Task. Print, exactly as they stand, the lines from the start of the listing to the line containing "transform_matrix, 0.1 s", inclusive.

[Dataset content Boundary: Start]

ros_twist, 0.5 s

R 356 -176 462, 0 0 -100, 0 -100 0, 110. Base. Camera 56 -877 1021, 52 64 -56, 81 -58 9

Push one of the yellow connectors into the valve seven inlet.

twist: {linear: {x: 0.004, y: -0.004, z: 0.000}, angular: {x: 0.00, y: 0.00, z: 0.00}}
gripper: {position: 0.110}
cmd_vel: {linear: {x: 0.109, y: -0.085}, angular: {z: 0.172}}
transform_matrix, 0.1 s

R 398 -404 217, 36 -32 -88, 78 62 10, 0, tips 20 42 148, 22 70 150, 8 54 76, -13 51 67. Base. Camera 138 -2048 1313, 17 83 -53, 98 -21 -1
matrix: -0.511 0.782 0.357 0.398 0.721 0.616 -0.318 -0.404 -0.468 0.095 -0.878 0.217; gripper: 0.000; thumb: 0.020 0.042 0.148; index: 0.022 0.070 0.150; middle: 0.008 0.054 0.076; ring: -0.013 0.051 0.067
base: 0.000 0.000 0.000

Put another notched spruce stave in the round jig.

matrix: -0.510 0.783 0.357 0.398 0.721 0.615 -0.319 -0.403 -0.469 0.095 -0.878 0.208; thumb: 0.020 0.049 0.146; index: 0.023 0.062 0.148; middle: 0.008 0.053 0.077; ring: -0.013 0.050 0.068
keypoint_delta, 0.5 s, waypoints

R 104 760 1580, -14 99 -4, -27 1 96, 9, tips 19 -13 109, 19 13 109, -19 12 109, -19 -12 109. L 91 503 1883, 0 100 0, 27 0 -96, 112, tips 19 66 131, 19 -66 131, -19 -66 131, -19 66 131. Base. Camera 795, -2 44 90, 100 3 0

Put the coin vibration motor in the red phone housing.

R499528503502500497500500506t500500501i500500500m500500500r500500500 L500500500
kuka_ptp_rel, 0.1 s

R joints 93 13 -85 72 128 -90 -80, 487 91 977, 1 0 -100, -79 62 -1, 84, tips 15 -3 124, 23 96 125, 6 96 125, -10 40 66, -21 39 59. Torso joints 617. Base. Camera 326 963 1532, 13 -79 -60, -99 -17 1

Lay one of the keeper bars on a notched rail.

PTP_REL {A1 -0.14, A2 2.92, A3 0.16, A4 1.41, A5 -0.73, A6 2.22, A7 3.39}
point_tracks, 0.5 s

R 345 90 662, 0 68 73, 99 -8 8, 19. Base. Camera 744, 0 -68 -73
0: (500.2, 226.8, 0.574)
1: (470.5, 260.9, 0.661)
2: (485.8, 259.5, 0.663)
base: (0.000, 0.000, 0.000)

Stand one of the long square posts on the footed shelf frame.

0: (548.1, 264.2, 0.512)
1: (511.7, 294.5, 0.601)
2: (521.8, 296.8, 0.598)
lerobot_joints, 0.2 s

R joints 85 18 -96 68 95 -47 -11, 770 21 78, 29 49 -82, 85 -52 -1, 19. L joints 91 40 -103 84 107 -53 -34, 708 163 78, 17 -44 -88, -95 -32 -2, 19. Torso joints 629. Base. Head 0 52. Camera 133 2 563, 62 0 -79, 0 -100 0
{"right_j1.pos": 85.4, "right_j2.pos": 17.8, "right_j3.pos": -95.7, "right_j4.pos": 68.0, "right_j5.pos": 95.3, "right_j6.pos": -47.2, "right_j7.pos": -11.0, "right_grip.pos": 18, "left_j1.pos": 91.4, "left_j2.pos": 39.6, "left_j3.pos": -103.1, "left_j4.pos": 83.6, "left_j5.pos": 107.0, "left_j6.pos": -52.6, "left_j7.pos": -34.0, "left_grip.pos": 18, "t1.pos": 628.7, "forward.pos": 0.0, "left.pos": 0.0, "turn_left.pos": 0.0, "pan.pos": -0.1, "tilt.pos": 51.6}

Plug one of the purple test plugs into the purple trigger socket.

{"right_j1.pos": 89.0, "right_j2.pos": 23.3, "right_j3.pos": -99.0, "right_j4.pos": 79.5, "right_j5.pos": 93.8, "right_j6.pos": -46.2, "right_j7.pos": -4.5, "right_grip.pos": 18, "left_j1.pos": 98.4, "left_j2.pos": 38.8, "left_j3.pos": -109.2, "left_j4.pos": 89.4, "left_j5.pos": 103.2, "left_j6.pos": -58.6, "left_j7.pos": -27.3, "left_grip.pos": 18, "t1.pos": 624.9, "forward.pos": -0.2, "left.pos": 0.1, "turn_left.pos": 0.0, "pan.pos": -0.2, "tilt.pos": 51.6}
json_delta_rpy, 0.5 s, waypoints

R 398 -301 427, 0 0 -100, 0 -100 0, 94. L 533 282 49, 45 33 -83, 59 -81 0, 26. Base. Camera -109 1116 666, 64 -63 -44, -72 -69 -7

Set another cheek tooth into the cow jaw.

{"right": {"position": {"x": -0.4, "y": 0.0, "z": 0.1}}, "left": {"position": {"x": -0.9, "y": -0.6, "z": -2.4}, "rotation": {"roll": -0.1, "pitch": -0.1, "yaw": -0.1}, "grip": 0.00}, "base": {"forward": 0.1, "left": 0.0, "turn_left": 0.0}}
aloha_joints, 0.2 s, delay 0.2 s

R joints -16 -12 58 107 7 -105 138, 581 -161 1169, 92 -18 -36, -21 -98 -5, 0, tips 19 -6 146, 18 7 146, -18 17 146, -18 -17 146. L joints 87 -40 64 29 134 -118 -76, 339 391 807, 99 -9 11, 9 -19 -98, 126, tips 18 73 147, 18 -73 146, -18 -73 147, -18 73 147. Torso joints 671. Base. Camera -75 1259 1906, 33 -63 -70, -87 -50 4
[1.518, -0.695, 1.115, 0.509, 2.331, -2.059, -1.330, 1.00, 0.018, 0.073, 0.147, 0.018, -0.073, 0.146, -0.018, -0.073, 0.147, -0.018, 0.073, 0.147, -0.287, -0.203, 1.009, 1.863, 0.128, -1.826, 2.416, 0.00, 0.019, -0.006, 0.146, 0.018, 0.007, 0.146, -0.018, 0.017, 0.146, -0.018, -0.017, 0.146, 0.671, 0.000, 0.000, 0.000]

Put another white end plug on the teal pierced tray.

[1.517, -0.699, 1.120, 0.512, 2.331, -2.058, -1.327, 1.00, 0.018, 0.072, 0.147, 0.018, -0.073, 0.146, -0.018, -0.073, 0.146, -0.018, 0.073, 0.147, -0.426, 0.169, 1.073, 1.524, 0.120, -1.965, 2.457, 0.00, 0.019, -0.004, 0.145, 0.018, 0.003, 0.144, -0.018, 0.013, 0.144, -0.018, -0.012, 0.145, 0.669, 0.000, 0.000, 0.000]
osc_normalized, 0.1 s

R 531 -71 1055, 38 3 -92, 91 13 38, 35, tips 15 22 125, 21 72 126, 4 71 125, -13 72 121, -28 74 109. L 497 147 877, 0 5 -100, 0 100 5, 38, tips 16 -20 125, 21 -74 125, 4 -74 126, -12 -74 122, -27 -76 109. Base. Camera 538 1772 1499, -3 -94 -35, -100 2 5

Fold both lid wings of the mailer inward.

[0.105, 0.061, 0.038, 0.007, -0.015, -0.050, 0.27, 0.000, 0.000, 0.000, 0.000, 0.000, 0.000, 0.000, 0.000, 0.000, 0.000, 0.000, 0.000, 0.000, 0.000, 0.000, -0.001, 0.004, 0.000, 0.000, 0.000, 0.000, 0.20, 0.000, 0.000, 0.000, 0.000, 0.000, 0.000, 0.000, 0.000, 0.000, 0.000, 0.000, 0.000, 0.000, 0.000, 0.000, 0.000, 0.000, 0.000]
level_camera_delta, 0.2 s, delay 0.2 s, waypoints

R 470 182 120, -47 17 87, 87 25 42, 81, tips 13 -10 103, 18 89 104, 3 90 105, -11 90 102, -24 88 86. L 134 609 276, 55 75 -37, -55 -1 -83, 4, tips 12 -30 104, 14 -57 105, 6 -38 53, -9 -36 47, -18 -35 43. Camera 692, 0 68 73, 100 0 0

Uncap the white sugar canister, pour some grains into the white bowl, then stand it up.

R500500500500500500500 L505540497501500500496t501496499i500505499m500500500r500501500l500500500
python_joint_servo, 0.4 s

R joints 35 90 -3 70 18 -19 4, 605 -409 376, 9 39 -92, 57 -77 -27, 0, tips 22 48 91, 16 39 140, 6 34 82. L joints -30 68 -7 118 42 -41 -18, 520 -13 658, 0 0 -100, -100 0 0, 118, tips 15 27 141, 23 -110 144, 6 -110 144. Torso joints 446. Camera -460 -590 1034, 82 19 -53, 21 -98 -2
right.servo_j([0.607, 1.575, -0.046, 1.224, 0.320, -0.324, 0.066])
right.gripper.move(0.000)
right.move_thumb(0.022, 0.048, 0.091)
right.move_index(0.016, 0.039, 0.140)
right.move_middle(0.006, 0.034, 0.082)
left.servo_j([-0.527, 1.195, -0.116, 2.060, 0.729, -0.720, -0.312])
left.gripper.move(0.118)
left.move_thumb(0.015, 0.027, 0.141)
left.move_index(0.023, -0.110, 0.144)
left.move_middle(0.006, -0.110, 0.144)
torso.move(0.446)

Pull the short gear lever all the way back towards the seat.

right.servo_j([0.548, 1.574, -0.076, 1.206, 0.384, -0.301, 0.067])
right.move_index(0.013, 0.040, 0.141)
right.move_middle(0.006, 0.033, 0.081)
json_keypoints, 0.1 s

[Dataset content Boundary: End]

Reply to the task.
ros_twist, 0.5 s

R 356 -176 462, 0 0 -100, 0 -100 0, 110. Base. Camera 56 -877 1021, 52 64 -56, 81 -58 9

Push one of the yellow connectors into the valve seven inlet.

twist: {linear: {x: 0.004, y: -0.004, z: 0.000}, angular: {x: 0.00, y: 0.00, z: 0.00}}
gripper: {position: 0.110}
cmd_vel: {linear: {x: 0.109, y: -0.085}, angular: {z: 0.172}}
transform_matrix, 0.1 s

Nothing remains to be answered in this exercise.